"Is the Writing On The Wall?" — Take 2

 Posted on 
 ·  2 minutes reading time

Walt Crawford chided me — rightly so — for yesterday's Is the Writing on the Wall for the Integrated Library System? post. My choice of language was, admittedly, sloppy. I was fired up last night...distracted, if you will, by what was happening at a really good conference. Please allow me the chance to redeem my argument.

In academic libraries, in my experience, there has been a decline in the use of library catalogs. This experience could be verified in the ARL supplementary statistics for at least that population of libraries (I think those numbers are password-protected, so it might be a challenge to try to use them). When I get back on the ground and have some time, I will either offer confirmation of that supposition or retract it.
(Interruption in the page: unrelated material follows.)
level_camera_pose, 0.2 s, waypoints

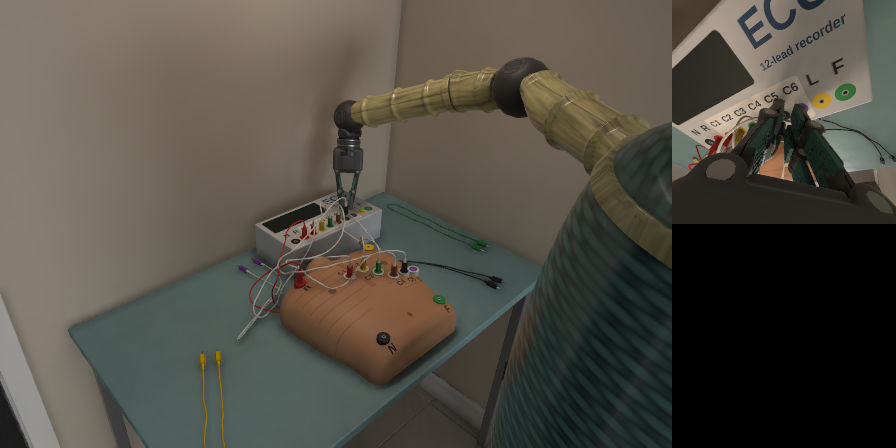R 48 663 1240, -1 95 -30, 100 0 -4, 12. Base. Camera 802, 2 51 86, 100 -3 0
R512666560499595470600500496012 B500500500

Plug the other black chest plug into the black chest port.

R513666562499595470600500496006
I will dismiss the notion of asking reference librarians how they see users using the catalog because they are too close to the issue. I believe, to use a phrase from Clayton Christensen's Innovator's Dilemma, that the library community is facing disruptive innovation — the first it has had to deal with in quite some time. And, according to Christensen's model, one of the traps encountered when faced with disruptive innovation is listening too closely to customers (implying here that reference librarians are one of the key customers of the catalog). Listening to customers tends to drive a product into "performance oversupply" with lots of features and tweaks that most customers don't really want yet still pay for because there is not yet an alternative. The suppliers are acting rationally, too — after all, what supplier wouldn't want to meet all of the desires of its squeakiest wheels?
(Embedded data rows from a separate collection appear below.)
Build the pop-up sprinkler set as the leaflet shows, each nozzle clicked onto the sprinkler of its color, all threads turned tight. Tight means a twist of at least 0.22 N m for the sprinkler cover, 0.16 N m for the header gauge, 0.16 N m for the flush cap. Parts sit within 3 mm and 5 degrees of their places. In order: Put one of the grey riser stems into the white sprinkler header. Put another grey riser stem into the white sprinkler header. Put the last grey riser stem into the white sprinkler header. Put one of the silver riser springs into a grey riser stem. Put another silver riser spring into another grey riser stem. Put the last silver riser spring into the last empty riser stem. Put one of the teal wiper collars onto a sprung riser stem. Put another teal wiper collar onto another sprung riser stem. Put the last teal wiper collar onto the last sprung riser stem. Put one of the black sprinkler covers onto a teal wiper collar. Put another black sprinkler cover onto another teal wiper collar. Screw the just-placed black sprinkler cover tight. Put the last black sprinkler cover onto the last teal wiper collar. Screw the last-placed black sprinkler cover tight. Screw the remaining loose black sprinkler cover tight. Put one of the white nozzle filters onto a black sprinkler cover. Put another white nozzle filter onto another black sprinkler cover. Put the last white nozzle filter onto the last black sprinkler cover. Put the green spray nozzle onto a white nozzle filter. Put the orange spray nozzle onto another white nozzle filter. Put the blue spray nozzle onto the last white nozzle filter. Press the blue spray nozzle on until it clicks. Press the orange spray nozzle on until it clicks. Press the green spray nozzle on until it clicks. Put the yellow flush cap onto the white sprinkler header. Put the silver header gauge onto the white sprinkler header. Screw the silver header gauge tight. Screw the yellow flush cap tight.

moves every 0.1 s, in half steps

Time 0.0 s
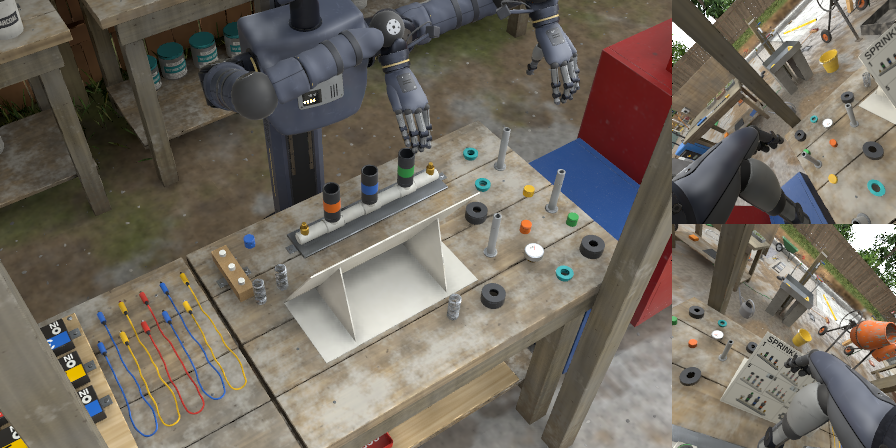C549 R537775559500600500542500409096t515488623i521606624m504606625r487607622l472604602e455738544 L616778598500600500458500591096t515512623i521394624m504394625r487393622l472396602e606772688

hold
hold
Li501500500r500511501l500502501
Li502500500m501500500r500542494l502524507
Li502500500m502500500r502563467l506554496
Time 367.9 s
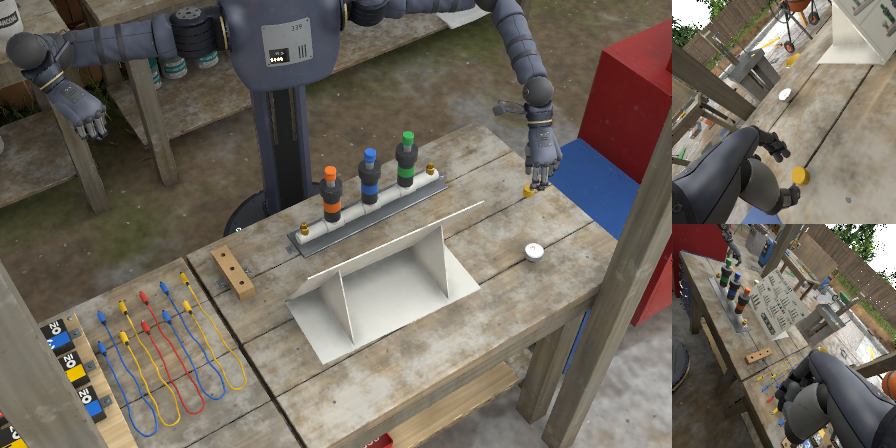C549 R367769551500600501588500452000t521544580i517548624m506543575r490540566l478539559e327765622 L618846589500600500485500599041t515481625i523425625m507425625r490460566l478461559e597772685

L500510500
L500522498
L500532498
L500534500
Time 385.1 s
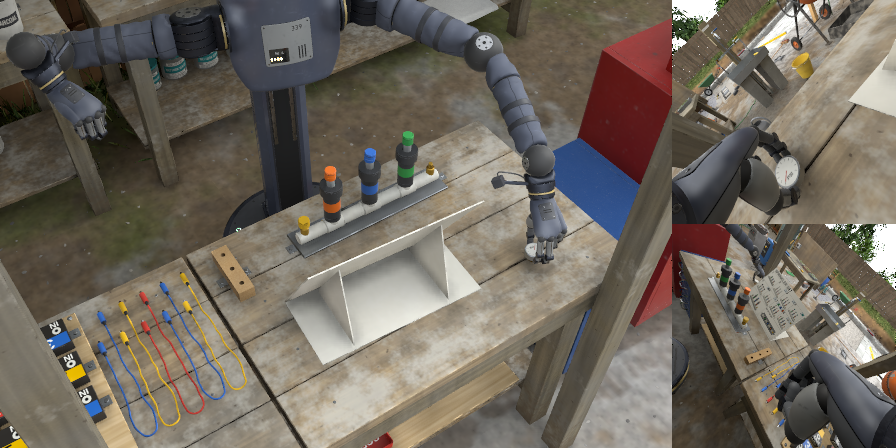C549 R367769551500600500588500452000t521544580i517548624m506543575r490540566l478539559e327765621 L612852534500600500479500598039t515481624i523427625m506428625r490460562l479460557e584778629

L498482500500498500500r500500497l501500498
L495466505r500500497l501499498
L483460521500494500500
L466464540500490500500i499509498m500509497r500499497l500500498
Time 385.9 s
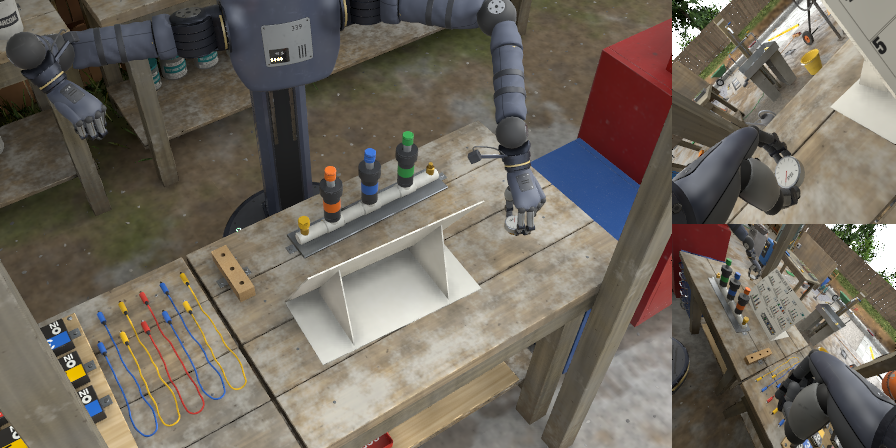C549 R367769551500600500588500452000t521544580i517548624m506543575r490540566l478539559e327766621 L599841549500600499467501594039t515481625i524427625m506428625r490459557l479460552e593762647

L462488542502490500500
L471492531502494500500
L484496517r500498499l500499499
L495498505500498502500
I ask you — does that sound at all like your most favorite (or least favorite, as the case might be) OPAC supplier? Therein lies the trap -- not only for libraries but also for the library software vendors.

Listening to ourselves (librarians in general) is what is getting us into this situation in the first place. We keep focusing on increasingly small improvements with a relatively low return on investment while users of a whole new modality of communication (call it "Web 2.0", if you will) look over their shoulder (if we’re lucky) and wonder why we’re not keeping up.

You stated: "I frankly find it unbelievable that OPACs aren’t being used. Of course they are." Agreed. They are being used. OPACs are very effective at figuring out whether your library has a known item as well as what titles your library holds by a known author.

You asked: "Are they being used as often or in the ways librarians might like them to be?" Well, I don't know about the profession in general but I'm guessing not because instructional sessions surrounding the use of the catalog continue (again, primarily in the academic library space) and even librarians will admit to using Amazon or BN.com or the like to find an item they are looking for.

[Since you are not running an OPAC, Walt, I suspect these three questions will have to be in the abstract for you (should you choose to comment).] I'll ask: "Are they being used as effectively as they could be?" And related: "Does their current use justify their on-going expense?" And lastly: "When is the last time someone thanked you for a new feature you worked hard to get into your system?" If it has been too long, what should we do about it?